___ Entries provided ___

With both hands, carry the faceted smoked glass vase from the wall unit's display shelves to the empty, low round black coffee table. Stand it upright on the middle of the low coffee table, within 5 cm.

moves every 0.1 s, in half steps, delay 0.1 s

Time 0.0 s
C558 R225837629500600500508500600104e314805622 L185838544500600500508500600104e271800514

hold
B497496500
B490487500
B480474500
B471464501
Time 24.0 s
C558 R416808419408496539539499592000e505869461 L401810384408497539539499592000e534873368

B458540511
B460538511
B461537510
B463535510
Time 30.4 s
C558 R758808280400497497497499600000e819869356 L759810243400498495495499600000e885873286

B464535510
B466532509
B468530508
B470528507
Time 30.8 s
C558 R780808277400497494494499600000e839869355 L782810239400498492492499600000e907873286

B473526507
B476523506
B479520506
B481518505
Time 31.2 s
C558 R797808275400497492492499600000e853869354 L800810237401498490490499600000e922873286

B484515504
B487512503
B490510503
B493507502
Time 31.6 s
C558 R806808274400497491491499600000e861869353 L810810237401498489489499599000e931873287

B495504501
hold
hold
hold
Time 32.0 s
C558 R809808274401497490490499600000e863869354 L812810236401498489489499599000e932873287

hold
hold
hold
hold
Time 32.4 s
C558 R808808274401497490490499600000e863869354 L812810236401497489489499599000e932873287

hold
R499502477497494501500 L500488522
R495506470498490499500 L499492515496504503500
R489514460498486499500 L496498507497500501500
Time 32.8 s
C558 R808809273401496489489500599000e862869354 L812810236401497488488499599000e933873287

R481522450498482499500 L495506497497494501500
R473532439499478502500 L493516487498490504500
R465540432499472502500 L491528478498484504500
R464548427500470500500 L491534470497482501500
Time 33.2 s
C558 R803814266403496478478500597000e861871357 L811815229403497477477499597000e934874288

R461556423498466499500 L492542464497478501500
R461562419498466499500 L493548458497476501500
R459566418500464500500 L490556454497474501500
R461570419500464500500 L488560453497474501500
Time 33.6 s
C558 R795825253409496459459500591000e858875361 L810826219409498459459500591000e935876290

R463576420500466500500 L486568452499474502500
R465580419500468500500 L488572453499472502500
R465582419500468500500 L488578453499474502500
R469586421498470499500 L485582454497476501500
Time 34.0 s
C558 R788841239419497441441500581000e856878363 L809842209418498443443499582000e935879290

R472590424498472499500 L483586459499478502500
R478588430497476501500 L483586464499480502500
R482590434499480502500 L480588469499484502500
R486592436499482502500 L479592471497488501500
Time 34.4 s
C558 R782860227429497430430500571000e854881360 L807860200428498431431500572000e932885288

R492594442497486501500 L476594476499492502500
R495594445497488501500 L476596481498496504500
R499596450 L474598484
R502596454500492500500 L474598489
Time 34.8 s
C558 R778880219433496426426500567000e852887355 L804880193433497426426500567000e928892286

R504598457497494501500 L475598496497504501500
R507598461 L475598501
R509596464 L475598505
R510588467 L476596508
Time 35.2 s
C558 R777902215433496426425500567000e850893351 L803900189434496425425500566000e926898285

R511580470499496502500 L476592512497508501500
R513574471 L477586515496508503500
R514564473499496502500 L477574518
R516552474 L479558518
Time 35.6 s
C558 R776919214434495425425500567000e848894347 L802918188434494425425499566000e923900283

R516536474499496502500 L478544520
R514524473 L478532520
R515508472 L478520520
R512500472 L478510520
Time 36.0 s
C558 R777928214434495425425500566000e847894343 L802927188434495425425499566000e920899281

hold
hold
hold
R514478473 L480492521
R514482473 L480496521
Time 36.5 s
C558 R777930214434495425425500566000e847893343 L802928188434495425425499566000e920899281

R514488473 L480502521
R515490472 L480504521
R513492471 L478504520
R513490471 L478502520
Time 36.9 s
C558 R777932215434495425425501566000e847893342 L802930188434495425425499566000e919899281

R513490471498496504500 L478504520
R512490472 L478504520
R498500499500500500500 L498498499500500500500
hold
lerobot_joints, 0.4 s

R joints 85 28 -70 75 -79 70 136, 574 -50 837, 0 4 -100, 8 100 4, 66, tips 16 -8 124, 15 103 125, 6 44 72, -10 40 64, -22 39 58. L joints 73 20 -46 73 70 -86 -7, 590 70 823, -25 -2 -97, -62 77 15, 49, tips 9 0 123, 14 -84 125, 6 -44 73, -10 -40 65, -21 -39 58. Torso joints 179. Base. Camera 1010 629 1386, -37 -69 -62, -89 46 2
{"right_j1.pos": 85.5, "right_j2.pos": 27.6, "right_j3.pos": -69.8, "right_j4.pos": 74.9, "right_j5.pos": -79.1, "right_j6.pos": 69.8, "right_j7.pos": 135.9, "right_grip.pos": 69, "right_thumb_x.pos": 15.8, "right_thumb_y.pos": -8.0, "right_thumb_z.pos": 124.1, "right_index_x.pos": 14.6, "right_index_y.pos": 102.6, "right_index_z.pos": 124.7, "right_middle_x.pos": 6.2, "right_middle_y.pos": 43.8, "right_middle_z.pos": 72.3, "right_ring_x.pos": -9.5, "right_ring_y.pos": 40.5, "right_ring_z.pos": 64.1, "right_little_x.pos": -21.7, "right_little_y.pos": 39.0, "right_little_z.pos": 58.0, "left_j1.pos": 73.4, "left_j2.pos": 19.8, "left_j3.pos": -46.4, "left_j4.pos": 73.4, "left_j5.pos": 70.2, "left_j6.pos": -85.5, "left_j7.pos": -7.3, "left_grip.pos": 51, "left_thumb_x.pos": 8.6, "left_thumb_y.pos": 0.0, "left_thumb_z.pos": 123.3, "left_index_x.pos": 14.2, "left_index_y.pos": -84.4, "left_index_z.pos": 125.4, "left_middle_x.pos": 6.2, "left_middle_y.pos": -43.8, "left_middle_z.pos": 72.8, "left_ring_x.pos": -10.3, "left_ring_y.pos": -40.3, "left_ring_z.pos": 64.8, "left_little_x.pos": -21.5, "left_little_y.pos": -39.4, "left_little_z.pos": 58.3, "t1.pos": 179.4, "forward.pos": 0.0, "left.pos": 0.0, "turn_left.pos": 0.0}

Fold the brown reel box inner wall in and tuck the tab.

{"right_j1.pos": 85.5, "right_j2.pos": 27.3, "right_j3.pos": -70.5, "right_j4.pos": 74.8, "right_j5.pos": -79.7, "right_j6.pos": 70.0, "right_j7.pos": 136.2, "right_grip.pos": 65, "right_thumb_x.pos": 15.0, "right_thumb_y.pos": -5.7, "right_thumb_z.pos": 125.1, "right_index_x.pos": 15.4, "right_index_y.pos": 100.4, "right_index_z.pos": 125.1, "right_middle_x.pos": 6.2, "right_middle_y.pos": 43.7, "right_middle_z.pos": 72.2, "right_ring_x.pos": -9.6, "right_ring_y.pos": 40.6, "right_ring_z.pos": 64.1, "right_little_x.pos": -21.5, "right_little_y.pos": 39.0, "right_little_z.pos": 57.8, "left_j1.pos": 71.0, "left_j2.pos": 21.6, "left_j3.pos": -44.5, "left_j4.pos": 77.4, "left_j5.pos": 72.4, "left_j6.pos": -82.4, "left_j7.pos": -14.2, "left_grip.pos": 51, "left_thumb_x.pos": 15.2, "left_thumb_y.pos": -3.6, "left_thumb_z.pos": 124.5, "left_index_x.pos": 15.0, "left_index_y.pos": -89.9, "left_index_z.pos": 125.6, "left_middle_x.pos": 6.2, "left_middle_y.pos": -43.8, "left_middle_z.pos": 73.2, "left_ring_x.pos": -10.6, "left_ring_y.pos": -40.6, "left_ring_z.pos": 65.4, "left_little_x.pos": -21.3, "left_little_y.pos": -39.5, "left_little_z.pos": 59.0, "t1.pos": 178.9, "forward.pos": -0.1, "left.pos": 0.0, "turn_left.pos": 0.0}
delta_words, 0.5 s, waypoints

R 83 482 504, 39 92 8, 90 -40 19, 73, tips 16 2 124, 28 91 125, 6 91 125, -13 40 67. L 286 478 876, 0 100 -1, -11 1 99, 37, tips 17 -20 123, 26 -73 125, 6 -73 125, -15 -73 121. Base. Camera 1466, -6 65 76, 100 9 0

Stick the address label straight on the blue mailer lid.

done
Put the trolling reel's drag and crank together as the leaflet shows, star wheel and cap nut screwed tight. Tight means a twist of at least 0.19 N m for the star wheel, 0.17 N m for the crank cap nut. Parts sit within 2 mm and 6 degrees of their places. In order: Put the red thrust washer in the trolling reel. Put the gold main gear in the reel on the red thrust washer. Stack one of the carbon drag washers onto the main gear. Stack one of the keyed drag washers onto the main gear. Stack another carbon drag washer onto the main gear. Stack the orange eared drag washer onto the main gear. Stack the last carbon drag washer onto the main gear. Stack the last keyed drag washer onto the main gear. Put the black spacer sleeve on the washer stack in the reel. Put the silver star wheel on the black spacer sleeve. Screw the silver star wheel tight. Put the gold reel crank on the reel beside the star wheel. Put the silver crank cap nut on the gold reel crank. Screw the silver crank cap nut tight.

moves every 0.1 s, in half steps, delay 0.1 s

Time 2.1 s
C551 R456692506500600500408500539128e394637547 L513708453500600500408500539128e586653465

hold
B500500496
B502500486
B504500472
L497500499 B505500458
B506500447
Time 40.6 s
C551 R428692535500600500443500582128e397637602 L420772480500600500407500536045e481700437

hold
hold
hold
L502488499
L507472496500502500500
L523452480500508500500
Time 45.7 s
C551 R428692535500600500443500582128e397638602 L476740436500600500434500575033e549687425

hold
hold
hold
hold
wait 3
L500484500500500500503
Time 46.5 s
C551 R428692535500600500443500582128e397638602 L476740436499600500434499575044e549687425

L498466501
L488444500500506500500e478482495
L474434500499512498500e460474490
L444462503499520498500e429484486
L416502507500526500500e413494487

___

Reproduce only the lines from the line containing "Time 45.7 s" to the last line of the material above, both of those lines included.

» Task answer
Time 45.7 s
C551 R428692535500600500443500582128e397638602 L476740436500600500434500575033e549687425

hold
hold
hold
hold
wait 3
L500484500500500500503
Time 46.5 s
C551 R428692535500600500443500582128e397638602 L476740436499600500434499575044e549687425

L498466501
L488444500500506500500e478482495
L474434500499512498500e460474490
L444462503499520498500e429484486
L416502507500526500500e413494487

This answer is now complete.